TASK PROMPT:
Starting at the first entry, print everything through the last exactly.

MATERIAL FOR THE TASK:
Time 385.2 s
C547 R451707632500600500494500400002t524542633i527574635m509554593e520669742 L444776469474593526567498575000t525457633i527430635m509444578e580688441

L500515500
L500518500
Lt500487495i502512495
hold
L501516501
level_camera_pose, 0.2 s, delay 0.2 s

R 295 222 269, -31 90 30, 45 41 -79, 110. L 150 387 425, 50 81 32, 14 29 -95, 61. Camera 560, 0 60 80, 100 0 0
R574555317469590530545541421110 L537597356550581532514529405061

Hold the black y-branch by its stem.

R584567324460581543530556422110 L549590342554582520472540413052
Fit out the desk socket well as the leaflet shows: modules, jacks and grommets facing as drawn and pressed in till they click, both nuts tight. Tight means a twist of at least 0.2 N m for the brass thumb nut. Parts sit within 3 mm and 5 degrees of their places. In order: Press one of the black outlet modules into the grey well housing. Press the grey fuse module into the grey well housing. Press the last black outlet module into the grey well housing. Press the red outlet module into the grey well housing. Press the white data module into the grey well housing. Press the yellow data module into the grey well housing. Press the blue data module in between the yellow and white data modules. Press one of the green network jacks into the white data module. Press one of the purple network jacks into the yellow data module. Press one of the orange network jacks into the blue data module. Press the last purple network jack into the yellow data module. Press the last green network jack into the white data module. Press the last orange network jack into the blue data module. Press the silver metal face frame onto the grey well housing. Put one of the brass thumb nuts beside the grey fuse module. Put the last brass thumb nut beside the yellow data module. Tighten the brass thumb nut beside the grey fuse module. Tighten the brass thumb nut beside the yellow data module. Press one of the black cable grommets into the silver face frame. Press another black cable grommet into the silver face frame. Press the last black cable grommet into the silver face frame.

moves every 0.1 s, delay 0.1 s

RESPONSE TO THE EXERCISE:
Time 385.2 s
C547 R451707632500600500494500400002t524542633i527574635m509554593e520669742 L444776469474593526567498575000t525457633i527430635m509444578e580688441

L500515500
L500518500
Lt500487495i502512495
hold
L501516501
level_camera_pose, 0.2 s, delay 0.2 s

R 295 222 269, -31 90 30, 45 41 -79, 110. L 150 387 425, 50 81 32, 14 29 -95, 61. Camera 560, 0 60 80, 100 0 0
R574555317469590530545541421110 L537597356550581532514529405061

Hold the black y-branch by its stem.

R584567324460581543530556422110 L549590342554582520472540413052
Fit out the desk socket well as the leaflet shows: modules, jacks and grommets facing as drawn and pressed in till they click, both nuts tight. Tight means a twist of at least 0.2 N m for the brass thumb nut. Parts sit within 3 mm and 5 degrees of their places. In order: Press one of the black outlet modules into the grey well housing. Press the grey fuse module into the grey well housing. Press the last black outlet module into the grey well housing. Press the red outlet module into the grey well housing. Press the white data module into the grey well housing. Press the yellow data module into the grey well housing. Press the blue data module in between the yellow and white data modules. Press one of the green network jacks into the white data module. Press one of the purple network jacks into the yellow data module. Press one of the orange network jacks into the blue data module. Press the last purple network jack into the yellow data module. Press the last green network jack into the white data module. Press the last orange network jack into the blue data module. Press the silver metal face frame onto the grey well housing. Put one of the brass thumb nuts beside the grey fuse module. Put the last brass thumb nut beside the yellow data module. Tighten the brass thumb nut beside the grey fuse module. Tighten the brass thumb nut beside the yellow data module. Press one of the black cable grommets into the silver face frame. Press another black cable grommet into the silver face frame. Press the last black cable grommet into the silver face frame.

moves every 0.1 s, delay 0.1 s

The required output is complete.